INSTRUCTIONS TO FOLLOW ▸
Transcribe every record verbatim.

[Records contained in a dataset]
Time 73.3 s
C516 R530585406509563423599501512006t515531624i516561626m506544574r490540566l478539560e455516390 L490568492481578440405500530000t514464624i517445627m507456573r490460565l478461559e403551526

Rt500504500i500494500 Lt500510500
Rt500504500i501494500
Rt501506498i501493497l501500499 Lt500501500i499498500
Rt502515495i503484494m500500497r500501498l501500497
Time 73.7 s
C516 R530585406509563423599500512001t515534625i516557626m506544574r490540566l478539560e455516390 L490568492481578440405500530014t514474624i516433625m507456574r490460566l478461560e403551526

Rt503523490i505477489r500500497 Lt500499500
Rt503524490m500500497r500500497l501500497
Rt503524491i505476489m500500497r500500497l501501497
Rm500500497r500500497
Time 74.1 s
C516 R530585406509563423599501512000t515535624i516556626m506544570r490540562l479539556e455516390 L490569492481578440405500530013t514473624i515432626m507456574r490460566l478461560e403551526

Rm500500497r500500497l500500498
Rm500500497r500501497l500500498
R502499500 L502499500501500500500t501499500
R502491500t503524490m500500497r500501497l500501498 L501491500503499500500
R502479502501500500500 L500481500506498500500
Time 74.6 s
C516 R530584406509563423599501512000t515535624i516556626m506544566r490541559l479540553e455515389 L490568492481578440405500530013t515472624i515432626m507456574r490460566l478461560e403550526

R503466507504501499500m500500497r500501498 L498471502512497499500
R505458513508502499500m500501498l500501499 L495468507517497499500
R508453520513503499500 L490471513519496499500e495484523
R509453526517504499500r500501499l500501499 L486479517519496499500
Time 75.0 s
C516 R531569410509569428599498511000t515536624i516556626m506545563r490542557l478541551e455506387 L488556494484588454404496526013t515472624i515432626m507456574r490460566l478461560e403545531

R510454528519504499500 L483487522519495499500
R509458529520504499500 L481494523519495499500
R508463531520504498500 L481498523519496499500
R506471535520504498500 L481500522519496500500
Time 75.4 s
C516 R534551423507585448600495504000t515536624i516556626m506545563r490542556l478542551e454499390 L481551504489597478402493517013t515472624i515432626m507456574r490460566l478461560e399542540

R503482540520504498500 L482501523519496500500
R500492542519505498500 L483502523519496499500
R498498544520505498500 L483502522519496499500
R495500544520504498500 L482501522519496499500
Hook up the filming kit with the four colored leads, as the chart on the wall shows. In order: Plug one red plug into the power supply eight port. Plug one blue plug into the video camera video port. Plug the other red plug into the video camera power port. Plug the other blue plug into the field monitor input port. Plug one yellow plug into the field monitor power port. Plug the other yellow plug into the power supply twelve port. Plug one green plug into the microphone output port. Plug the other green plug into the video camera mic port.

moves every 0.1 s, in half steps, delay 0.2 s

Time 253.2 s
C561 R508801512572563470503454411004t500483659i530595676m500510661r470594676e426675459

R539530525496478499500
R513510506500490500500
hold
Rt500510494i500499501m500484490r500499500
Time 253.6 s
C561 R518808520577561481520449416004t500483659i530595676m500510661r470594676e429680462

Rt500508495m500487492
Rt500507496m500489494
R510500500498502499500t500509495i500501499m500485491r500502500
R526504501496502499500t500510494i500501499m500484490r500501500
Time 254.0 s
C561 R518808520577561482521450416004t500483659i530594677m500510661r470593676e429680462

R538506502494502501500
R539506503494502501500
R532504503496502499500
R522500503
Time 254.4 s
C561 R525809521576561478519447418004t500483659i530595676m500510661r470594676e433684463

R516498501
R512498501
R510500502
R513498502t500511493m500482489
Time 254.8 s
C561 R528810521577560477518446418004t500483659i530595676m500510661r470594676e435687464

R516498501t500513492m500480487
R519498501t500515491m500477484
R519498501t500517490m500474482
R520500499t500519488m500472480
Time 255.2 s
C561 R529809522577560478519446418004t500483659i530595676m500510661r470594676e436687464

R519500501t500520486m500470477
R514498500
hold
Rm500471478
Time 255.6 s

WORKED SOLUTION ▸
Time 73.3 s
C516 R530585406509563423599501512006t515531624i516561626m506544574r490540566l478539560e455516390 L490568492481578440405500530000t514464624i517445627m507456573r490460565l478461559e403551526

Rt500504500i500494500 Lt500510500
Rt500504500i501494500
Rt501506498i501493497l501500499 Lt500501500i499498500
Rt502515495i503484494m500500497r500501498l501500497
Time 73.7 s
C516 R530585406509563423599500512001t515534625i516557626m506544574r490540566l478539560e455516390 L490568492481578440405500530014t514474624i516433625m507456574r490460566l478461560e403551526

Rt503523490i505477489r500500497 Lt500499500
Rt503524490m500500497r500500497l501500497
Rt503524491i505476489m500500497r500500497l501501497
Rm500500497r500500497
Time 74.1 s
C516 R530585406509563423599501512000t515535624i516556626m506544570r490540562l479539556e455516390 L490569492481578440405500530013t514473624i515432626m507456574r490460566l478461560e403551526

Rm500500497r500500497l500500498
Rm500500497r500501497l500500498
R502499500 L502499500501500500500t501499500
R502491500t503524490m500500497r500501497l500501498 L501491500503499500500
R502479502501500500500 L500481500506498500500
Time 74.6 s
C516 R530584406509563423599501512000t515535624i516556626m506544566r490541559l479540553e455515389 L490568492481578440405500530013t515472624i515432626m507456574r490460566l478461560e403550526

R503466507504501499500m500500497r500501498 L498471502512497499500
R505458513508502499500m500501498l500501499 L495468507517497499500
R508453520513503499500 L490471513519496499500e495484523
R509453526517504499500r500501499l500501499 L486479517519496499500
Time 75.0 s
C516 R531569410509569428599498511000t515536624i516556626m506545563r490542557l478541551e455506387 L488556494484588454404496526013t515472624i515432626m507456574r490460566l478461560e403545531

R510454528519504499500 L483487522519495499500
R509458529520504499500 L481494523519495499500
R508463531520504498500 L481498523519496499500
R506471535520504498500 L481500522519496500500
Time 75.4 s
C516 R534551423507585448600495504000t515536624i516556626m506545563r490542556l478542551e454499390 L481551504489597478402493517013t515472624i515432626m507456574r490460566l478461560e399542540

R503482540520504498500 L482501523519496500500
R500492542519505498500 L483502523519496499500
R498498544520505498500 L483502522519496499500
R495500544520504498500 L482501522519496499500
Hook up the filming kit with the four colored leads, as the chart on the wall shows. In order: Plug one red plug into the power supply eight port. Plug one blue plug into the video camera video port. Plug the other red plug into the video camera power port. Plug the other blue plug into the field monitor input port. Plug one yellow plug into the field monitor power port. Plug the other yellow plug into the power supply twelve port. Plug one green plug into the microphone output port. Plug the other green plug into the video camera mic port.

moves every 0.1 s, in half steps, delay 0.2 s

Time 253.2 s
C561 R508801512572563470503454411004t500483659i530595676m500510661r470594676e426675459

R539530525496478499500
R513510506500490500500
hold
Rt500510494i500499501m500484490r500499500
Time 253.6 s
C561 R518808520577561481520449416004t500483659i530595676m500510661r470594676e429680462

Rt500508495m500487492
Rt500507496m500489494
R510500500498502499500t500509495i500501499m500485491r500502500
R526504501496502499500t500510494i500501499m500484490r500501500
Time 254.0 s
C561 R518808520577561482521450416004t500483659i530594677m500510661r470593676e429680462

R538506502494502501500
R539506503494502501500
R532504503496502499500
R522500503
Time 254.4 s
C561 R525809521576561478519447418004t500483659i530595676m500510661r470594676e433684463

R516498501
R512498501
R510500502
R513498502t500511493m500482489
Time 254.8 s
C561 R528810521577560477518446418004t500483659i530595676m500510661r470594676e435687464

R516498501t500513492m500480487
R519498501t500515491m500477484
R519498501t500517490m500474482
R520500499t500519488m500472480
Time 255.2 s
C561 R529809522577560478519446418004t500483659i530595676m500510661r470594676e436687464

R519500501t500520486m500470477
R514498500
hold
Rm500471478
Time 255.6 s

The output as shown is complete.